Financial Statements 2019/2020
MIDDLESEX UNIVERSITY NOTES TO THE ACCOUNTS (continued)
Year Ended 31 July 2020 Change in demographic assumptions at 31 July 2020
The principal demographic assumption is the longevity assumption (i.e. member life expectancy). For sensitivity purposes the actuary estimates that a one year increase in life expectancy would approximately increase the University defined benefit obligation between 3 to 5%. In practice the actual cost of one year increase in life expectancy will depend on the structure of the revised assumption (i.e. if improvements to member survival rates predominantly apply at younger or older age groups).
Funding deficit plan
The underlying assumptions in relation to the estimate of the present value of the obligation in respect of the funding deficit plan for the LGPS pension scheme such as the salary inflation over the period of the funding deficit plan and the discount rate to be used.
b. Pension enhancements on termination (see note 22)
The critical underlying assumptions in relation to the estimate of the pension enhancement obligation such as life expectancy and the discount rate on corporate bonds. Variations in these assumptions have the ability to significantly influence the value of the provision for unfunded liabilities recorded and annual expense.
c. Tangible fixed assets depreciation (see note 14)
Tangible fixed assets are depreciated over their useful lives taking into account residual values, where appropriate. The actual lives of the assets and residual values are assessed annually and may vary depending on a number of factors. In re-assessing asset lives, factors such as technological innovation and maintenance programmes are taken into account. Residual value assessments consider issues such as future market conditions, the remaining life of the asset, and projected disposal values.
d. Trade and tuition fee debtors (see note 18)
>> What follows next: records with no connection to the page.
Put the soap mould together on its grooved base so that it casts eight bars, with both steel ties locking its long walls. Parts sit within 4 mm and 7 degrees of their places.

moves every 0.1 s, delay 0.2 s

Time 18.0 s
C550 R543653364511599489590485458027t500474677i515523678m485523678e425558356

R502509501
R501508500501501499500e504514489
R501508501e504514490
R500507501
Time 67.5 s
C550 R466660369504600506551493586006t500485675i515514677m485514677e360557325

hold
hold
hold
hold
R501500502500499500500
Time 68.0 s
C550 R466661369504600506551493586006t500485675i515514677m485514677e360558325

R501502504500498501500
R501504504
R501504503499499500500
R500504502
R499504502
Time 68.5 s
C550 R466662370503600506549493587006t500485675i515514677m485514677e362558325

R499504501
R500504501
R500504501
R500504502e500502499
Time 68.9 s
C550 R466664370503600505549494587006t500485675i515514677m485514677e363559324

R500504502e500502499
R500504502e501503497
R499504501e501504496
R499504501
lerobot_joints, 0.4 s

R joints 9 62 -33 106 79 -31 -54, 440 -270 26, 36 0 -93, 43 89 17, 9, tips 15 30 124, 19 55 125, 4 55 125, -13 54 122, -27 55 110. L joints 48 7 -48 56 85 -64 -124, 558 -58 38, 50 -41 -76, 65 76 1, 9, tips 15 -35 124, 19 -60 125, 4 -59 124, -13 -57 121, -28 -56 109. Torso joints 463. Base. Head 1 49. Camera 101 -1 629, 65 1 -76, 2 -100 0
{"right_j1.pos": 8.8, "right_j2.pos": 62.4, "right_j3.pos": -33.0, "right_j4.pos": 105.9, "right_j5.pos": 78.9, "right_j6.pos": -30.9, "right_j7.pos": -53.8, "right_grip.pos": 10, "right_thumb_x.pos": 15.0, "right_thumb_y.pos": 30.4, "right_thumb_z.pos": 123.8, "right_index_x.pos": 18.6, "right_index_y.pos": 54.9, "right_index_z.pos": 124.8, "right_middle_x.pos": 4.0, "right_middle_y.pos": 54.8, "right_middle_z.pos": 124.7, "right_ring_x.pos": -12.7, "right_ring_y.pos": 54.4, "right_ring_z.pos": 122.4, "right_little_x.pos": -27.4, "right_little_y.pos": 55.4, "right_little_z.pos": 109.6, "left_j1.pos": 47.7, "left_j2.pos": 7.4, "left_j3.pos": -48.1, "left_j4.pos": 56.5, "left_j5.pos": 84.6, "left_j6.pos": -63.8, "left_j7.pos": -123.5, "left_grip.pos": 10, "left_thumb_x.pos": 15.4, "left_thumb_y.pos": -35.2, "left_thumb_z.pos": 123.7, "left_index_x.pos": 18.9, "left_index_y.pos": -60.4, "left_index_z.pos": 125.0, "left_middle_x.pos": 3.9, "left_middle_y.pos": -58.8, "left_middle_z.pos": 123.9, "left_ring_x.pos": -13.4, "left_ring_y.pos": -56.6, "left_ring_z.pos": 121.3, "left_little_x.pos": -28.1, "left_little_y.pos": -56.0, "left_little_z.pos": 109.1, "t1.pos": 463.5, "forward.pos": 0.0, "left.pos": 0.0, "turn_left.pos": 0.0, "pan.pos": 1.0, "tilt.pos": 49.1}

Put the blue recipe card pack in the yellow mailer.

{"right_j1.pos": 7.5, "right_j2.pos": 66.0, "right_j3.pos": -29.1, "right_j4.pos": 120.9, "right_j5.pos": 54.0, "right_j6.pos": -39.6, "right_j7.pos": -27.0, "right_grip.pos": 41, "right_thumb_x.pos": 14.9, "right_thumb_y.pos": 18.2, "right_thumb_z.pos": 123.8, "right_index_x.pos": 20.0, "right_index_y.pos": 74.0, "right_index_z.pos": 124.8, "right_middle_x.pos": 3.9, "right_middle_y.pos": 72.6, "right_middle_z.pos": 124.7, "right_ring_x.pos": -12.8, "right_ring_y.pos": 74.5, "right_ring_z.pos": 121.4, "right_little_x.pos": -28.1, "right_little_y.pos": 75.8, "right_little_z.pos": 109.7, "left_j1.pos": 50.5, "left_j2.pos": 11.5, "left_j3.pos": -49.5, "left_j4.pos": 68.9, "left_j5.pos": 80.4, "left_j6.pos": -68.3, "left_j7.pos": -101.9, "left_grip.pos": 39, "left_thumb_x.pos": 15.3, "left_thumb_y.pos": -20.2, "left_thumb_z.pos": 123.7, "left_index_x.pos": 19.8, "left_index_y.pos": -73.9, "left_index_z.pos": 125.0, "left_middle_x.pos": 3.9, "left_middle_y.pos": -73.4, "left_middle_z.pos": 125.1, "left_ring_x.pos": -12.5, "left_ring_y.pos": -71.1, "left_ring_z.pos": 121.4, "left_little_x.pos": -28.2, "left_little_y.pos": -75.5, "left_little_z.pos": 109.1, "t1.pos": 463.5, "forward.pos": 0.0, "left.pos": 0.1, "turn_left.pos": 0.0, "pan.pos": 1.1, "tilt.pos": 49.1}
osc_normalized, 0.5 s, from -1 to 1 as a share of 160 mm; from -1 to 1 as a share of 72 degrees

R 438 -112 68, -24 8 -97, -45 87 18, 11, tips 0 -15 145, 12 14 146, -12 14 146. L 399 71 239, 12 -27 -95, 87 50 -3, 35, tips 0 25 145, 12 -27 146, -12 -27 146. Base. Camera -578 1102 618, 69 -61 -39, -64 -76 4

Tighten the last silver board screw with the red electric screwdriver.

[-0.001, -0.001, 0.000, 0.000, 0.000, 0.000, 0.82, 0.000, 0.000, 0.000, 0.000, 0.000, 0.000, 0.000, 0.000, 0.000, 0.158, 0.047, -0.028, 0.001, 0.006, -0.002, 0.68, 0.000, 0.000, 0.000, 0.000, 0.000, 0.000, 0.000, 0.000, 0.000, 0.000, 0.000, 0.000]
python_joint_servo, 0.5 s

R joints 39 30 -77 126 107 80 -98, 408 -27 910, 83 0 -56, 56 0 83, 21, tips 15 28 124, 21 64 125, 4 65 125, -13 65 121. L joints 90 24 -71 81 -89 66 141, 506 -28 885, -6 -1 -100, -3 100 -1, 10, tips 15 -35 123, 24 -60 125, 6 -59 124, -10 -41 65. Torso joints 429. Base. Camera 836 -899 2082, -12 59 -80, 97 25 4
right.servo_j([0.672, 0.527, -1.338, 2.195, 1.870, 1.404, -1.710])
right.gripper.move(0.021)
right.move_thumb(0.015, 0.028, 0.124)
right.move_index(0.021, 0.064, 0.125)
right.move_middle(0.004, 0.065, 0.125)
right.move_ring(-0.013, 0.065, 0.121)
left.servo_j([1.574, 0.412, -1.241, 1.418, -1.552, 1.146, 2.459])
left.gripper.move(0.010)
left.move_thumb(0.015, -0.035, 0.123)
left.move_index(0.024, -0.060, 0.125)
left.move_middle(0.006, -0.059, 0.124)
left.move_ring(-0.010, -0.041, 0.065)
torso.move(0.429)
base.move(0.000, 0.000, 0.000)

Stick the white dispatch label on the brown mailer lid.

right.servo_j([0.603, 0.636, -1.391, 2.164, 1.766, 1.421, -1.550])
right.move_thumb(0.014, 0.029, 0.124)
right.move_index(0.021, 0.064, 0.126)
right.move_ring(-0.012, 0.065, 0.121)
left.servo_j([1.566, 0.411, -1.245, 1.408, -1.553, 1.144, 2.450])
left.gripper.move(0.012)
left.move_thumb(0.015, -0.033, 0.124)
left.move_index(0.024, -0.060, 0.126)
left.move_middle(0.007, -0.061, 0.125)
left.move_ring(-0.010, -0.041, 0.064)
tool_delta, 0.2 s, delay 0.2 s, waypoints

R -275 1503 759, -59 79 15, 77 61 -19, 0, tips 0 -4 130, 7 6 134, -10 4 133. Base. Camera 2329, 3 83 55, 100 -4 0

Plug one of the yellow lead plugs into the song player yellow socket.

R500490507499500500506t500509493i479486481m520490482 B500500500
The Group has a material level of exposure to collection of trade and tuition fee receivables. The estimate for receivables relates to the recoverability of the balances outstanding at the year end. Provisions in respect of these balances are calculated from a review performed on an accounts receivable aging method to determine whether debt is recoverable by aged group and a predetermined rate. Analysis of actual recovery compared with provisioning levels have not, to date, resulted in material variances.